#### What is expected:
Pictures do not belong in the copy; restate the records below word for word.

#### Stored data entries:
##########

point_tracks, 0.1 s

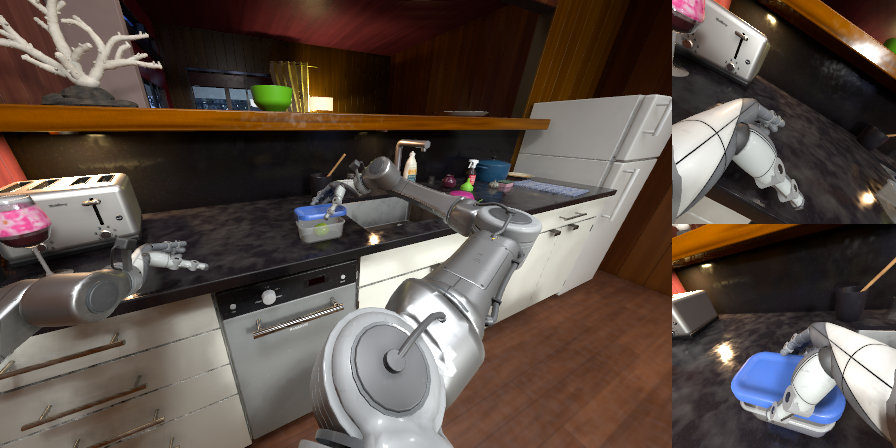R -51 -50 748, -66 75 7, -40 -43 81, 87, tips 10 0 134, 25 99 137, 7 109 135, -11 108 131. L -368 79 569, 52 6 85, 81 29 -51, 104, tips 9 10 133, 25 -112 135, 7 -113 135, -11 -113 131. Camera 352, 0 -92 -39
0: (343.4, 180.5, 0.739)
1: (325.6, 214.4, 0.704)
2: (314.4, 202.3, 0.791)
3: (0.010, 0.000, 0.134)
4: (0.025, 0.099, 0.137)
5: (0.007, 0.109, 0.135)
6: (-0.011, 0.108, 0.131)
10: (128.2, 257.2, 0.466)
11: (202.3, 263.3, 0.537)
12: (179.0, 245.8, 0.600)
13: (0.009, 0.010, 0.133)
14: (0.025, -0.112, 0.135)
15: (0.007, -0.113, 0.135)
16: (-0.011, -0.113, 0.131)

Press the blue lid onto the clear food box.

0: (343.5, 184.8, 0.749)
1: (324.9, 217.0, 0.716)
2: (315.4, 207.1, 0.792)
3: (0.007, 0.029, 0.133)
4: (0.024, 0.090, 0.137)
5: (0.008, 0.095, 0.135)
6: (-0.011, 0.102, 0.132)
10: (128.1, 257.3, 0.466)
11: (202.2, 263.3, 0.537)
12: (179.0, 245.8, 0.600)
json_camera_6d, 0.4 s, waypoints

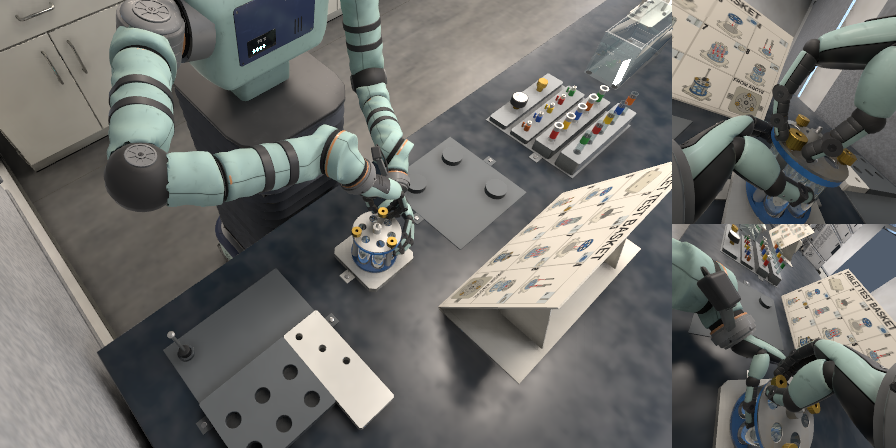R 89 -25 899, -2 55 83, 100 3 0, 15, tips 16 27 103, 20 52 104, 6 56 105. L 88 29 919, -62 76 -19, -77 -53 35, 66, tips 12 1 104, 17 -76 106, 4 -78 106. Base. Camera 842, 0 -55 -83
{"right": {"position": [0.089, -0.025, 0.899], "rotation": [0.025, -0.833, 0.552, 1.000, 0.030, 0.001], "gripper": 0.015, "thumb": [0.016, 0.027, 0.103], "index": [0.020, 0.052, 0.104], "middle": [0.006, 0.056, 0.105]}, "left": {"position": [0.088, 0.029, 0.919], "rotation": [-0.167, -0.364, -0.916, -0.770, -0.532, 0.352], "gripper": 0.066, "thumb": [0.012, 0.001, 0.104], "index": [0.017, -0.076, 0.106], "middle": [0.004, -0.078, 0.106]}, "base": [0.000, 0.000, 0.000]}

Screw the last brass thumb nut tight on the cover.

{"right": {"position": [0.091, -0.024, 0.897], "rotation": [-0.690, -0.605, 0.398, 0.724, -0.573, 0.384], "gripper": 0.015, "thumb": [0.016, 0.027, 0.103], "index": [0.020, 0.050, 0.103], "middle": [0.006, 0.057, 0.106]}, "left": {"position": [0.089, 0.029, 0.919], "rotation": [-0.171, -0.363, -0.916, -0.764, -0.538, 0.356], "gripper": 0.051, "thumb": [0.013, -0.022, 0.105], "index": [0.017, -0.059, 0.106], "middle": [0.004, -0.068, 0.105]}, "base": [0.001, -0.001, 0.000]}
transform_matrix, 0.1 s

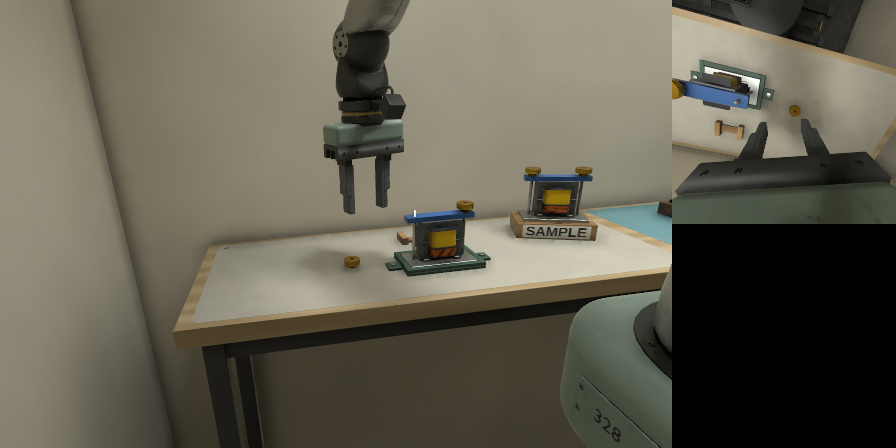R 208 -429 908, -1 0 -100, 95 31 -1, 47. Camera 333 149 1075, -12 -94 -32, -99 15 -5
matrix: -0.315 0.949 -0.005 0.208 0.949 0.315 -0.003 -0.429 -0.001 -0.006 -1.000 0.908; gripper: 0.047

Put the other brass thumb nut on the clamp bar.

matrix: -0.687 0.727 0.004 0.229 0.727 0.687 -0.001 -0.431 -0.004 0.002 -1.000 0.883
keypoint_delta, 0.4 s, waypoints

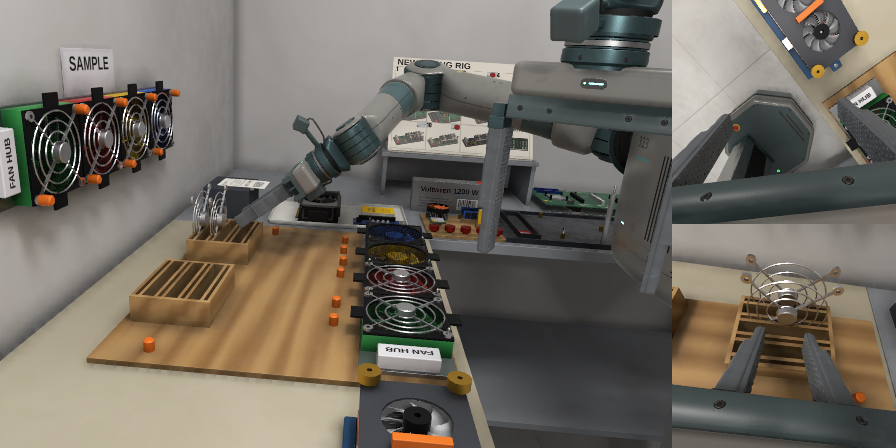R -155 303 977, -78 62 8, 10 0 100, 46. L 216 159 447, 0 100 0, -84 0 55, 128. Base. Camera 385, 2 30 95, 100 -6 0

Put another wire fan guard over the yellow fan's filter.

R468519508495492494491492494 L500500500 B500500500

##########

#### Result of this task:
point_tracks, 0.1 s

R -51 -50 748, -66 75 7, -40 -43 81, 87, tips 10 0 134, 25 99 137, 7 109 135, -11 108 131. L -368 79 569, 52 6 85, 81 29 -51, 104, tips 9 10 133, 25 -112 135, 7 -113 135, -11 -113 131. Camera 352, 0 -92 -39
0: (343.4, 180.5, 0.739)
1: (325.6, 214.4, 0.704)
2: (314.4, 202.3, 0.791)
3: (0.010, 0.000, 0.134)
4: (0.025, 0.099, 0.137)
5: (0.007, 0.109, 0.135)
6: (-0.011, 0.108, 0.131)
10: (128.2, 257.2, 0.466)
11: (202.3, 263.3, 0.537)
12: (179.0, 245.8, 0.600)
13: (0.009, 0.010, 0.133)
14: (0.025, -0.112, 0.135)
15: (0.007, -0.113, 0.135)
16: (-0.011, -0.113, 0.131)

Press the blue lid onto the clear food box.

0: (343.5, 184.8, 0.749)
1: (324.9, 217.0, 0.716)
2: (315.4, 207.1, 0.792)
3: (0.007, 0.029, 0.133)
4: (0.024, 0.090, 0.137)
5: (0.008, 0.095, 0.135)
6: (-0.011, 0.102, 0.132)
10: (128.1, 257.3, 0.466)
11: (202.2, 263.3, 0.537)
12: (179.0, 245.8, 0.600)
json_camera_6d, 0.4 s, waypoints

R 89 -25 899, -2 55 83, 100 3 0, 15, tips 16 27 103, 20 52 104, 6 56 105. L 88 29 919, -62 76 -19, -77 -53 35, 66, tips 12 1 104, 17 -76 106, 4 -78 106. Base. Camera 842, 0 -55 -83
{"right": {"position": [0.089, -0.025, 0.899], "rotation": [0.025, -0.833, 0.552, 1.000, 0.030, 0.001], "gripper": 0.015, "thumb": [0.016, 0.027, 0.103], "index": [0.020, 0.052, 0.104], "middle": [0.006, 0.056, 0.105]}, "left": {"position": [0.088, 0.029, 0.919], "rotation": [-0.167, -0.364, -0.916, -0.770, -0.532, 0.352], "gripper": 0.066, "thumb": [0.012, 0.001, 0.104], "index": [0.017, -0.076, 0.106], "middle": [0.004, -0.078, 0.106]}, "base": [0.000, 0.000, 0.000]}

Screw the last brass thumb nut tight on the cover.

{"right": {"position": [0.091, -0.024, 0.897], "rotation": [-0.690, -0.605, 0.398, 0.724, -0.573, 0.384], "gripper": 0.015, "thumb": [0.016, 0.027, 0.103], "index": [0.020, 0.050, 0.103], "middle": [0.006, 0.057, 0.106]}, "left": {"position": [0.089, 0.029, 0.919], "rotation": [-0.171, -0.363, -0.916, -0.764, -0.538, 0.356], "gripper": 0.051, "thumb": [0.013, -0.022, 0.105], "index": [0.017, -0.059, 0.106], "middle": [0.004, -0.068, 0.105]}, "base": [0.001, -0.001, 0.000]}
transform_matrix, 0.1 s

R 208 -429 908, -1 0 -100, 95 31 -1, 47. Camera 333 149 1075, -12 -94 -32, -99 15 -5
matrix: -0.315 0.949 -0.005 0.208 0.949 0.315 -0.003 -0.429 -0.001 -0.006 -1.000 0.908; gripper: 0.047

Put the other brass thumb nut on the clamp bar.

matrix: -0.687 0.727 0.004 0.229 0.727 0.687 -0.001 -0.431 -0.004 0.002 -1.000 0.883
keypoint_delta, 0.4 s, waypoints

R -155 303 977, -78 62 8, 10 0 100, 46. L 216 159 447, 0 100 0, -84 0 55, 128. Base. Camera 385, 2 30 95, 100 -6 0

Put another wire fan guard over the yellow fan's filter.

R468519508495492494491492494 L500500500 B500500500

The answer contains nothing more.